Raw material costs, not GST hike, behind higher prices of groceries
By Derrick A Paulo, TODAY
18 May 2007 1051 hrs
SINGAPORE: If you feel like you have been paying more for groceries in recent weeks, you are spot on — though perhaps not for the reason you might think.
From milk to Milo, cooking oil to coffee, canned foods, processed foods, wheat products and more, prices have been rising recently at supermarkets and hypermarts here.
Retail operators told TODAY that, since late last month, more food items have been affected. And it has set some shoppers wondering if profiteering is happening even before the Goods and Services Tax (GST) hike, from 5 to 7 per cent, kicks in in July.

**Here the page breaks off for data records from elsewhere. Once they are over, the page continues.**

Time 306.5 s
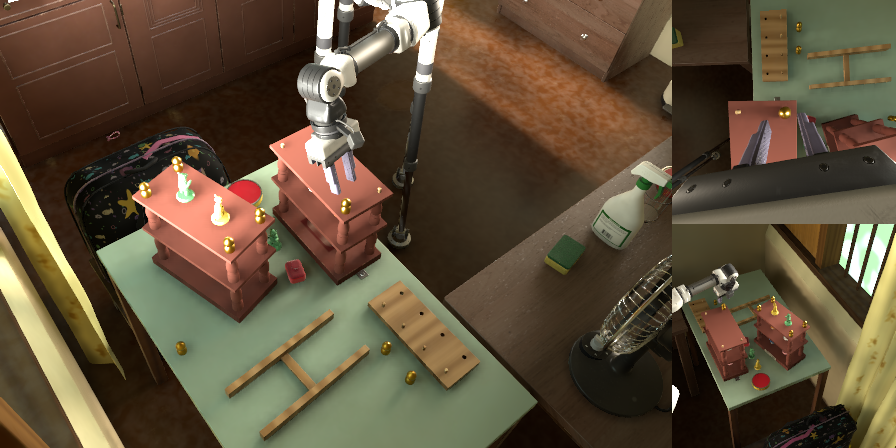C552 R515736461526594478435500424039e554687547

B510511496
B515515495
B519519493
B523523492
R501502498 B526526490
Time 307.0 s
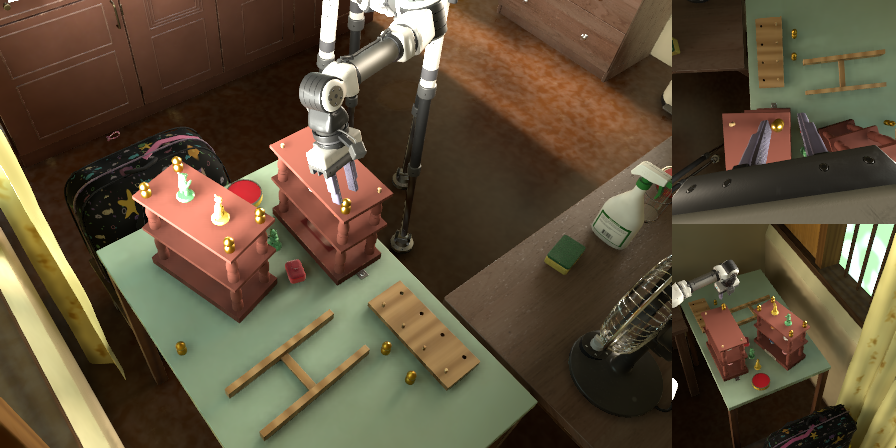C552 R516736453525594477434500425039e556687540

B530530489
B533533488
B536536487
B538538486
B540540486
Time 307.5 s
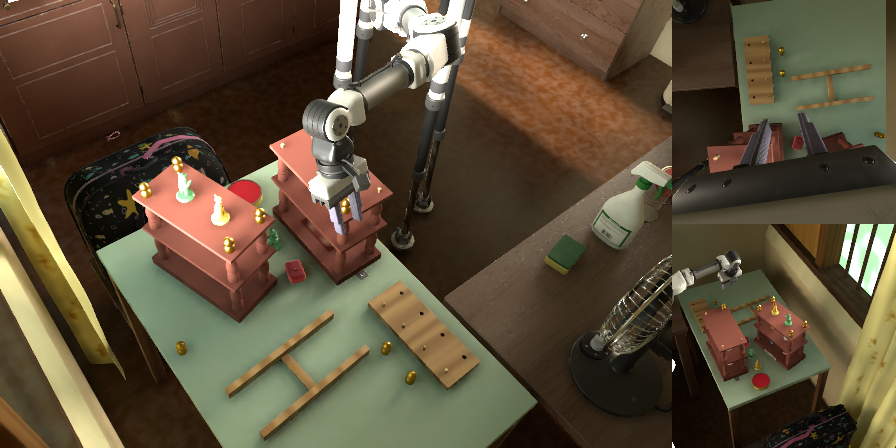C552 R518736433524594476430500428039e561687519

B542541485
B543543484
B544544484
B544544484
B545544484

Irked reader Joyce Ong told TODAY: “The GST hike has not yet been implemented, but the price of Nestle Carnation evaporated milk and Milkmaid condensed milk has already been increased from $1.10 to $1.60 ... Besides starting too early, isn’t the increase too drastic?”
Online, price increases are being compared on Internet chat forums, with many netizens attributing the inflation to the impending GST hike.
But various food suppliers told TODAY the higher tax has nothing to do with it. They blame the “tremendous cost increases” in raw materials for their moves to increase prices.
Cost pressures for dairy products, especially milk, are increasing worldwide, and especially in Asia and Africa as the supplies come from elsewhere. Demand in Asia is also rapidly increasing.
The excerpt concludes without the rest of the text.